Het hof acht daarom ambtshalve redenen aanwezig om de voorlopige hechtenis van verdachte onder voorwaarden te schorsen, omdat na afweging van alle betrokken belangen het persoonlijk belang van verdachte bij schorsing van de voorlopige hechtenis zwaarder moet wegen dan het maatschappelijk en strafvorderlijk belang bij voortzetting daarvan. De schorsing zal ingaan op 4 december 2020 om 10.00 uur, om op deze wijze verdachte en eventuele hulpverleners de gelegenheid te geven de opvang van verdachte voor te bereiden. De beslissing tot schorsing van de voorlopige hechtenis zal bij afzonderlijke beslissing worden geminuteerd.

BESLISSING

Het hof:
Heropent het onderzoek.
Draagt de advocaat-generaal op de medische verklaring en de bevindingen van de geneesheer-directeur van GGZ-instelling Mediant aan het dossier toe te voegen.
Bepaalt dat het onderzoek zal worden hervat tegen een nog nader te bepalen terechtzitting.
Bepaalt dat de raadsheren mrs. Van Wees, Lensing en Van Waarden op die nader te bepalen terechtzitting deel moeten uitmaken van de samenstelling.
Om de klemmende redenen dat het zittingsrooster van het hof een eerdere behandeling van de zaak niet toelaat, wordt het onderzoek langer dan een maand, maar niet langer dan drie maanden geschorst.

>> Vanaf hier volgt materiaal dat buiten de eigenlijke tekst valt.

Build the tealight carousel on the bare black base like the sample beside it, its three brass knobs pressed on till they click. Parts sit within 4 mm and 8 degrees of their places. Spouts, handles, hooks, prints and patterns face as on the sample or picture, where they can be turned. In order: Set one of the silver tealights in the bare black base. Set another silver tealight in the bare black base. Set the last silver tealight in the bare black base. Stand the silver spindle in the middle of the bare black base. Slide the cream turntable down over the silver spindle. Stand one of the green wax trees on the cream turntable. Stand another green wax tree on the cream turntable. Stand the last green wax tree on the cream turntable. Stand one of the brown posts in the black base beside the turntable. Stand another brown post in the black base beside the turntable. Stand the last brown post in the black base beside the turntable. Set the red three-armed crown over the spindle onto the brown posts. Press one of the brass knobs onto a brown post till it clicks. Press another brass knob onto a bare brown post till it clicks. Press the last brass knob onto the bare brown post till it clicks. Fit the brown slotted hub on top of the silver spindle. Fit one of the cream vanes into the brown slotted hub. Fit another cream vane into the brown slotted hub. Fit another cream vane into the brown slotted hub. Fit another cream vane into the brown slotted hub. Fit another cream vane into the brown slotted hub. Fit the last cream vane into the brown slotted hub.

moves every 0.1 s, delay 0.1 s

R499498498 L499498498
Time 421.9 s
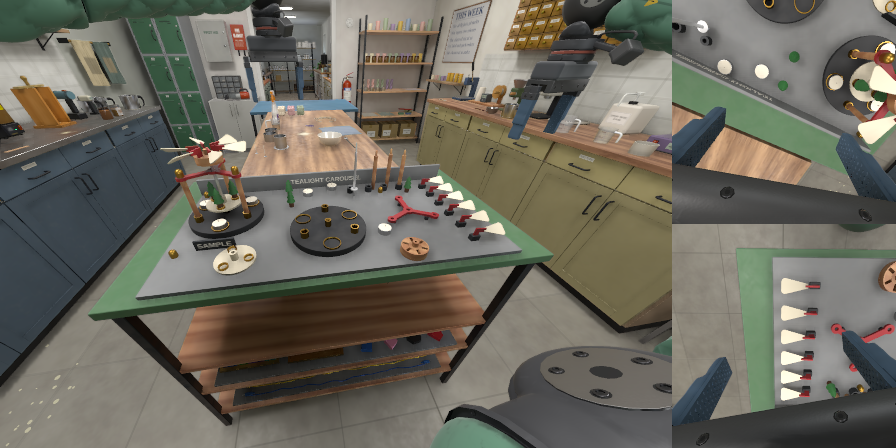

Beveelt de oproeping van de verdachte tegen het nog nader te bepalen tijdstip, met tijdige kennisgeving daarvan aan de raadsman van de verdachte.
Aldus gewezen door
mr. M.E. van Wees, voorzitter,
mr. J.A.W. Lensing en mr. A. van Waarden, raadsheren,
in tegenwoordigheid van mr. C.J. Broersma, griffier,
en op 27 november 2020 ter openbare terechtzitting uitgesproken.